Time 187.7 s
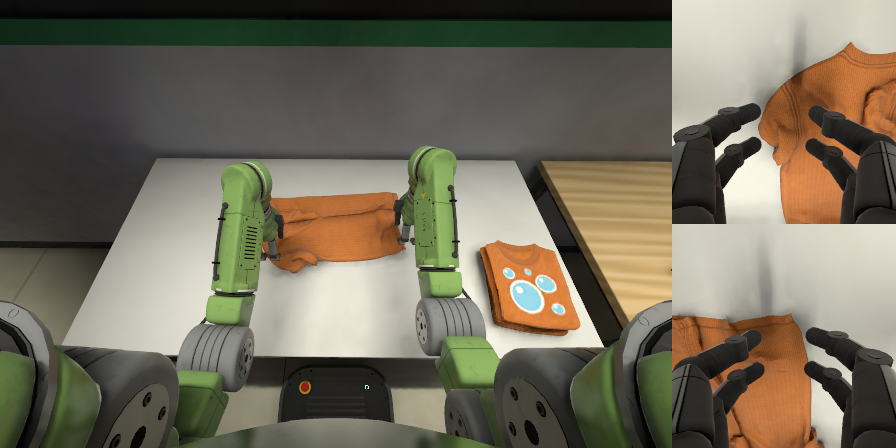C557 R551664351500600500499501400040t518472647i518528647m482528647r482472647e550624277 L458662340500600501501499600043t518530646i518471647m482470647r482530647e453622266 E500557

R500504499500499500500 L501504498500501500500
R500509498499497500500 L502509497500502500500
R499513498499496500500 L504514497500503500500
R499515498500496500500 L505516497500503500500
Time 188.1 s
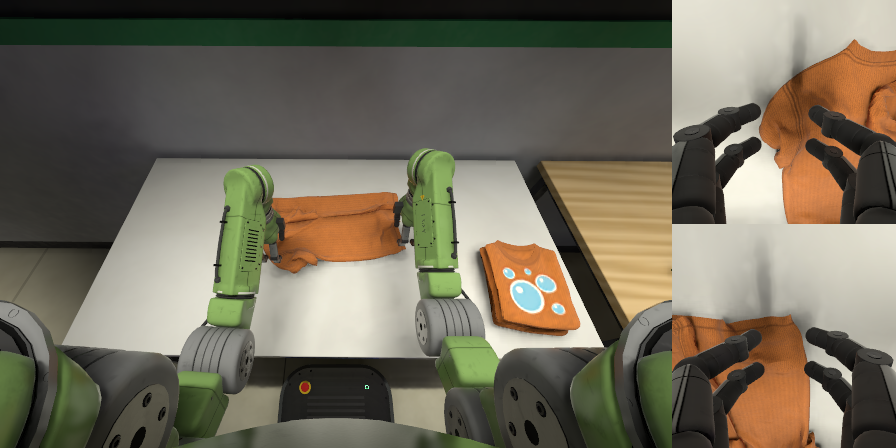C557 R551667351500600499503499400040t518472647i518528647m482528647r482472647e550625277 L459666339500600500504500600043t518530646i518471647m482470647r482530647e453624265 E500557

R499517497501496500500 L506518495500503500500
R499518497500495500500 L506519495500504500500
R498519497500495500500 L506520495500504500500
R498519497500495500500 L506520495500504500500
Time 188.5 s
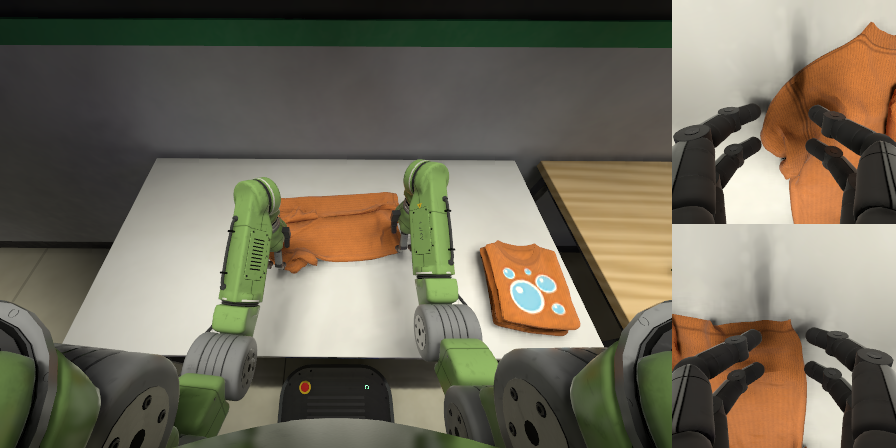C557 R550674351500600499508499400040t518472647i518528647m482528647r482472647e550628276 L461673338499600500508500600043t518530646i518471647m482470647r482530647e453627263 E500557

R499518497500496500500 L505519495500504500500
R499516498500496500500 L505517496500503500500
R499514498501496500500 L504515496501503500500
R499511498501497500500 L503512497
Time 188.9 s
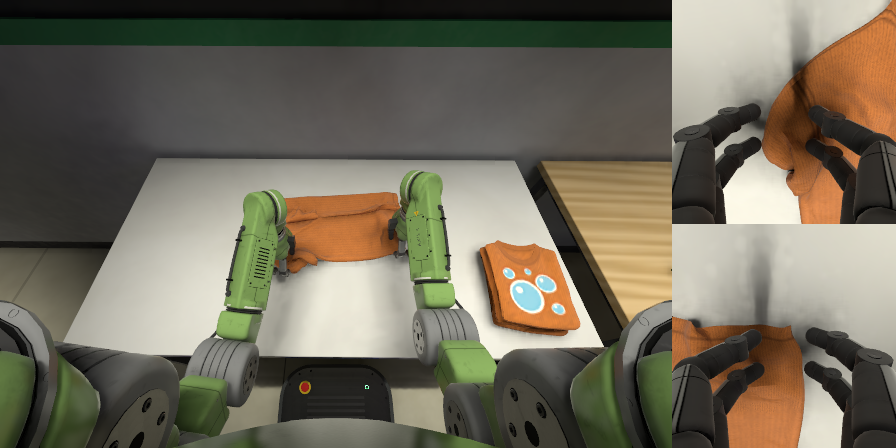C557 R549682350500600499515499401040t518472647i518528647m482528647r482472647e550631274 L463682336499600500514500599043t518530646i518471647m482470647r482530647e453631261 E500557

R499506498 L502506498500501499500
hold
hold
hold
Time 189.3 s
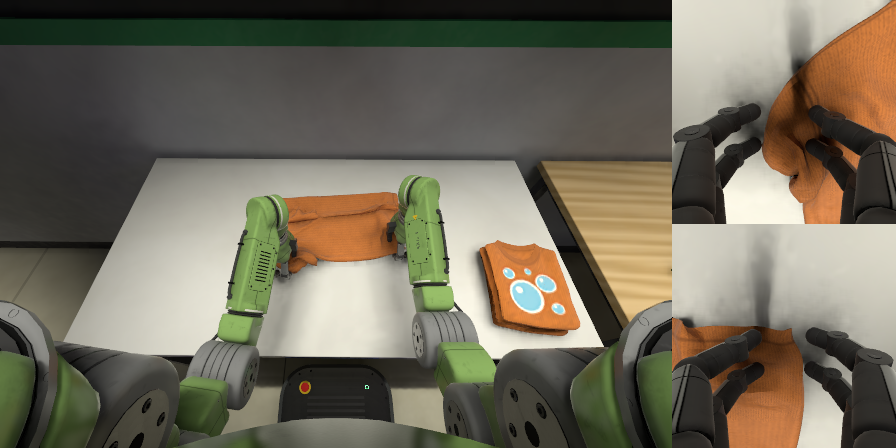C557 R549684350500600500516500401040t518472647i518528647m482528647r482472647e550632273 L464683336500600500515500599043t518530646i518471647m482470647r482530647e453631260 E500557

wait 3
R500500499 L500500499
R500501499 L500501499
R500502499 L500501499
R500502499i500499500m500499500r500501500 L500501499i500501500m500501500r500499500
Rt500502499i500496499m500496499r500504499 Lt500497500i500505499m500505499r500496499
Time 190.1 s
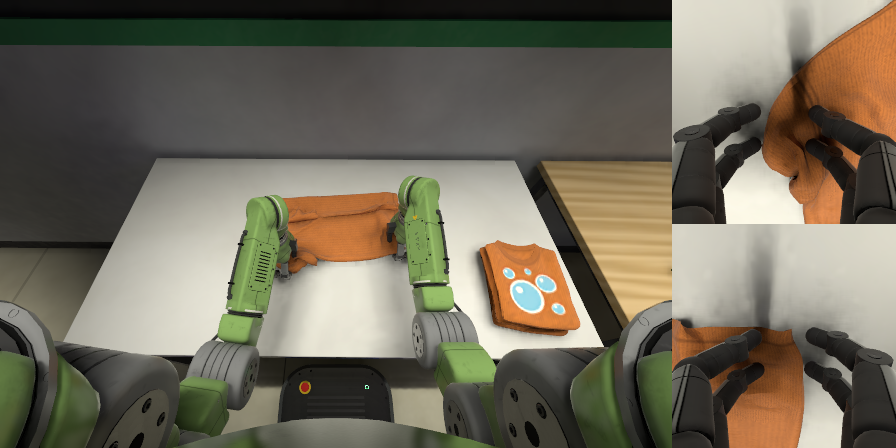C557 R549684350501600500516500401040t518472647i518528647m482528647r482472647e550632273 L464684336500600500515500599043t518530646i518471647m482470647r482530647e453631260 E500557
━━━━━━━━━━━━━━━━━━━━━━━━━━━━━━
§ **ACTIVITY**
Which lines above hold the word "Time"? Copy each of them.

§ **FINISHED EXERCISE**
Time 187.7 s
Time 188.1 s
Time 188.5 s
Time 188.9 s
Time 189.3 s
Time 190.1 s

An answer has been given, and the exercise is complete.